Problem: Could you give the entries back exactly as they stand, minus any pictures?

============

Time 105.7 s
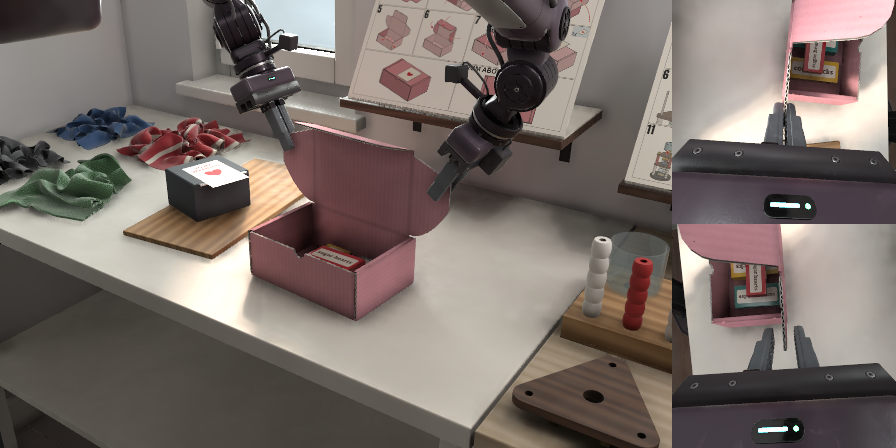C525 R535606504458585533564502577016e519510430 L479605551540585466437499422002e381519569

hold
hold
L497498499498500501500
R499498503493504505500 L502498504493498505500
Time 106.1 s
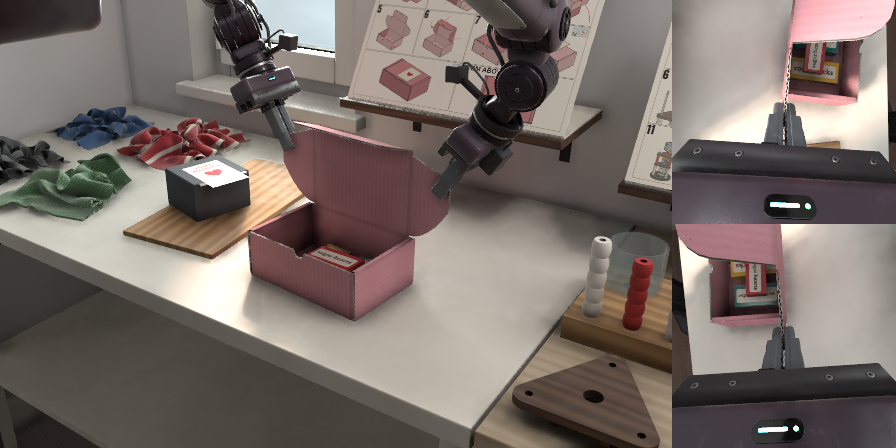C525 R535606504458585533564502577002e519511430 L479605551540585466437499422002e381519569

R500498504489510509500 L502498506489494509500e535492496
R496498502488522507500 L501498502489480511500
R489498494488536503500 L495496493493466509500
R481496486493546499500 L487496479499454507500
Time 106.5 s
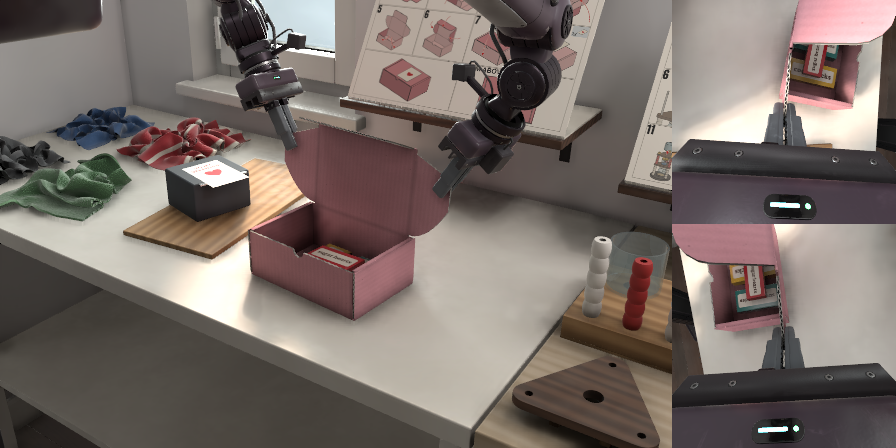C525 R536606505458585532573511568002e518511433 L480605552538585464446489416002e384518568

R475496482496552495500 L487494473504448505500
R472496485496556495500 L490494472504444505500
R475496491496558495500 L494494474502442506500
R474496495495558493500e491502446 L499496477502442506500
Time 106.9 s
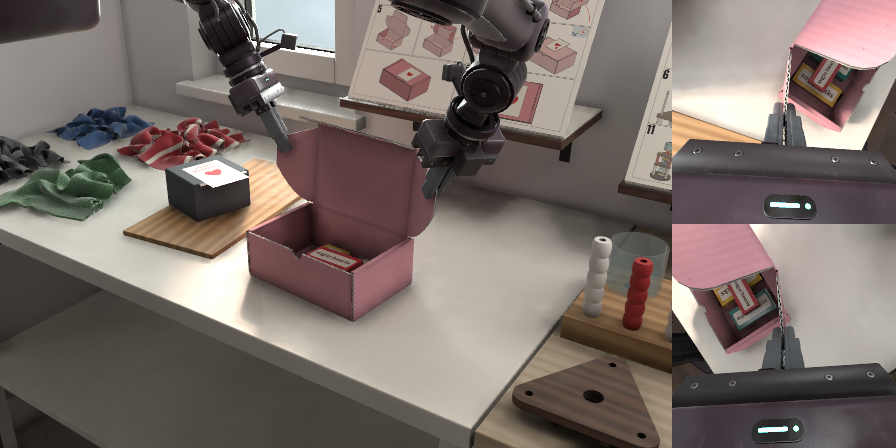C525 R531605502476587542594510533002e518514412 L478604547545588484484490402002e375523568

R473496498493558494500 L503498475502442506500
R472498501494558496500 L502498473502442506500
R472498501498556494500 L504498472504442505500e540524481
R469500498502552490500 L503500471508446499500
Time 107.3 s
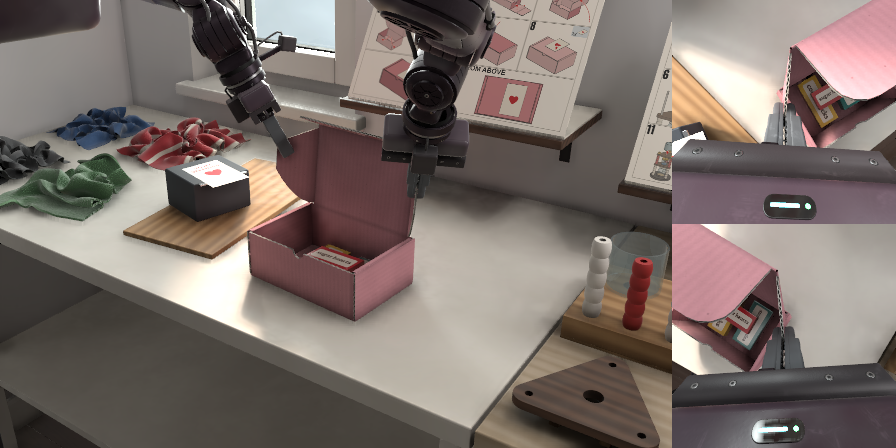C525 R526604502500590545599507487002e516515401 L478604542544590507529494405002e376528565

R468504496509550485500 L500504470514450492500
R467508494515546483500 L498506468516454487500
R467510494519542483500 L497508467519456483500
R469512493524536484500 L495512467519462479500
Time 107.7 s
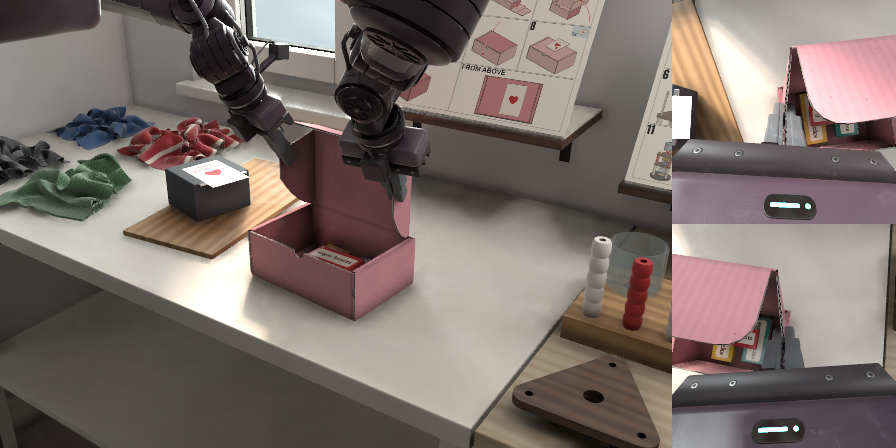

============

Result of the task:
Time 105.7 s
C525 R535606504458585533564502577016e519510430 L479605551540585466437499422002e381519569

hold
hold
L497498499498500501500
R499498503493504505500 L502498504493498505500
Time 106.1 s
C525 R535606504458585533564502577002e519511430 L479605551540585466437499422002e381519569

R500498504489510509500 L502498506489494509500e535492496
R496498502488522507500 L501498502489480511500
R489498494488536503500 L495496493493466509500
R481496486493546499500 L487496479499454507500
Time 106.5 s
C525 R536606505458585532573511568002e518511433 L480605552538585464446489416002e384518568

R475496482496552495500 L487494473504448505500
R472496485496556495500 L490494472504444505500
R475496491496558495500 L494494474502442506500
R474496495495558493500e491502446 L499496477502442506500
Time 106.9 s
C525 R531605502476587542594510533002e518514412 L478604547545588484484490402002e375523568

R473496498493558494500 L503498475502442506500
R472498501494558496500 L502498473502442506500
R472498501498556494500 L504498472504442505500e540524481
R469500498502552490500 L503500471508446499500
Time 107.3 s
C525 R526604502500590545599507487002e516515401 L478604542544590507529494405002e376528565

R468504496509550485500 L500504470514450492500
R467508494515546483500 L498506468516454487500
R467510494519542483500 L497508467519456483500
R469512493524536484500 L495512467519462479500
Time 107.7 s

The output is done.